Analysis of the expression of GFR1. A, Relative expression levels of GFR1 are shown in the tissues of C-bao and NIL-GFR1^Ludao, including grains and flag leaves at five grain-filling stages, and in stems, roots, stamens, and stigmas. The 18S rRNA gene was used as an internal control. The data are means ± sd (n = 3). Student’s t test was used for statistical analysis (*, P ≤ 0.05 and **, P ≤ 0.01). B to J, Promoter activity analysis of GFR1 in NIL-GFR1^Ludao. B, Root. Bar = 1 cm. C, Center of flag leaf. Bar = 1 cm. D, Stem. Bar = 1 cm. E, Transverse section of a stem. Bar = 1 cm. F, Young panicle. Bar = 1 cm. G, Spikelet. Bar = 5 mm. H, Stamen. Bar = 5 mm. I, Pistil. Bar = 1 mm. J, Brown rice grains at different DAF. Bar = 5 mm.

Figure 5.

Characterization of the GFR1 protein in rice. A, Phylogenetic tree of GFR1 in Arabidopsis, rice, and other monocotyledonous species. The phylogenetic tree was constructed using MEGA 5.0. Bootstrap values are shown as percentages at the nodes. The scale bar at the bottom represents the genetic distance. B to E, Subcellular localization of the GFR1-GFP fusion protein. Membrane localization of the GFR1-GFP fusion protein (B), the location of the chloroplast (C), a merged image of the bright field and the chloroplast (D), and a merged image (E) are shown. Bars = 50 μm. F, Y2H assay showing that GFR1 interacts with proteins of the cDNA library. DDO, Control medium (SD/-Trp-Leu); QDO, selective medium (SD/-Ade/-His/-Leu/-Trp/Aba).
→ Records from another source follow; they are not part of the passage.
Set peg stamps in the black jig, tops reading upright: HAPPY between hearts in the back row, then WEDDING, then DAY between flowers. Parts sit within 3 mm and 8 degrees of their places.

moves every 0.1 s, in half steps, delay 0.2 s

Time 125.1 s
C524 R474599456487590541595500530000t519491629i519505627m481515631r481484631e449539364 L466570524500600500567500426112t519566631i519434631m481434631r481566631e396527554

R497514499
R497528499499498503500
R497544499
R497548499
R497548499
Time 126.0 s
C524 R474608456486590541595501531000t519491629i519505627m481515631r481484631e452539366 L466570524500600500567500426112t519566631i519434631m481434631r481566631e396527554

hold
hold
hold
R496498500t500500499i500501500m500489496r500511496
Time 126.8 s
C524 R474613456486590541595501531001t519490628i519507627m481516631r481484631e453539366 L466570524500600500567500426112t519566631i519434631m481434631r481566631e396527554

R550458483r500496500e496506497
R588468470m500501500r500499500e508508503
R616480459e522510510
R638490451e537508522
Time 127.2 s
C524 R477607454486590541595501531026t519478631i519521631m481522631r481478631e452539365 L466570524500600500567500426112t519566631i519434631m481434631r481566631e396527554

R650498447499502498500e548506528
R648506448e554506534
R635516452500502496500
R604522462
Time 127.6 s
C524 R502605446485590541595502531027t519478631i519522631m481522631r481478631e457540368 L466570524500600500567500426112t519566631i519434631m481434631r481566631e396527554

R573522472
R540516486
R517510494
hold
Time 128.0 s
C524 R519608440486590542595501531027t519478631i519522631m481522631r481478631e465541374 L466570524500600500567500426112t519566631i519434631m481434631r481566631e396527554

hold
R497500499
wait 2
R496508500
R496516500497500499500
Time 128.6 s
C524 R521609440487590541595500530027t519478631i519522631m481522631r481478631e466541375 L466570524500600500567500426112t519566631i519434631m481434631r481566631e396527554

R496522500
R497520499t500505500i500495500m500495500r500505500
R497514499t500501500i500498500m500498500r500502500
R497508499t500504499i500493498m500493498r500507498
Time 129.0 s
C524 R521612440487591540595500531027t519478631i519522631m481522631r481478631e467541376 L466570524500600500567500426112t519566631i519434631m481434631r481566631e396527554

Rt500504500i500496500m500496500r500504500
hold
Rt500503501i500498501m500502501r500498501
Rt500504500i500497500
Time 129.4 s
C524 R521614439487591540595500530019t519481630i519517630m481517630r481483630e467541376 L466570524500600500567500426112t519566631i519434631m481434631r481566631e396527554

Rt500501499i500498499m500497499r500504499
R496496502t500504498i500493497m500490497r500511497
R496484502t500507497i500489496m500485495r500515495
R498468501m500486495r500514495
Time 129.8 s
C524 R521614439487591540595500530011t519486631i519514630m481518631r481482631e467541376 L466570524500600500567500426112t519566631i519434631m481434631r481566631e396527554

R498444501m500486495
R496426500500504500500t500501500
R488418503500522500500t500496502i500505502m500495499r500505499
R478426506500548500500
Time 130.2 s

G, Transactivation activity assays of GFR1. H, Y2H assay showing that GFR1 of C-bao and Ludao interacts with OsRbcS. I, Y2H assay showing that GFR1 of C-bao and Ludao interacts with OsRbcL. AD, Activation domain; BD, binding domain; SD, synthetic dropout. J, Glutathione S-transferase (GST) pull-down assay of GFR1 and OsRbcS. GFR1 expressed as part of a GST fusion protein was pulled down by His-OsRbcS.

Figure 6.

Microscopy assay of the endosperm between C-bao and NIL-GFR1^Ludao. A and B, Transmission electron microscopy images of the central part of endosperm cells in C-bao. C to E, Scanning electron microscopy images of cross sections of seeds of C-bao. F and G, Transmission electron microscopy images of the central part of endosperm cells in NIL-GFR1^Ludao. H to J, Scanning electron microscopy images of cross sections of seeds of NIL-GFR1^Ludao. K to V, Paraffin sections of grains of C-bao (K, L, O, P, S, and T) and NIL-GFR1^Ludao (M, N, Q, R, U, and V) at 3, 7, and 14 DAF, respectively. L, P, T, N, R, and V show magnifications of the dashed boxes in K, O, S, M, Q, and U, respectively. a, Amyloplast; A, Aleurone layer; Es, Endosperm; n, nucleus; Pe, pericarp.

Figure 7.

Transcriptome profiling in flag leaves and grains at 14 DAF of C-bao and NIL-GFR1^Ludao. A, MA plot of DEGs in flag leaves and grains at 14 DAF of C-bao and NIL-GFR1^Ludao. The number next to the arrow indicates the number of DEGs. FPKM, Fragments per kilobase of exon model per million mapped fragments. MA, M versus A. M is minus and A is add. B, Overview of DEGs in flag leaves and grains at 14 DAF of C-bao and NIL-GFR1^Ludao. C, DEGs related to the GFR according to the KEGG pathway. The color in each cell indicates the value of the log₂ fold change (NIL-GFR1^Ludao/C-bao).

Figure 8.

Hypothetical model of the function of GFR1 in terms of the grain-filling rate. PGA, 3-phosphoglycerate; GAP, glyceralgehyde-3-phosphate; RuBP, ribulose-1,5-bisphosphate.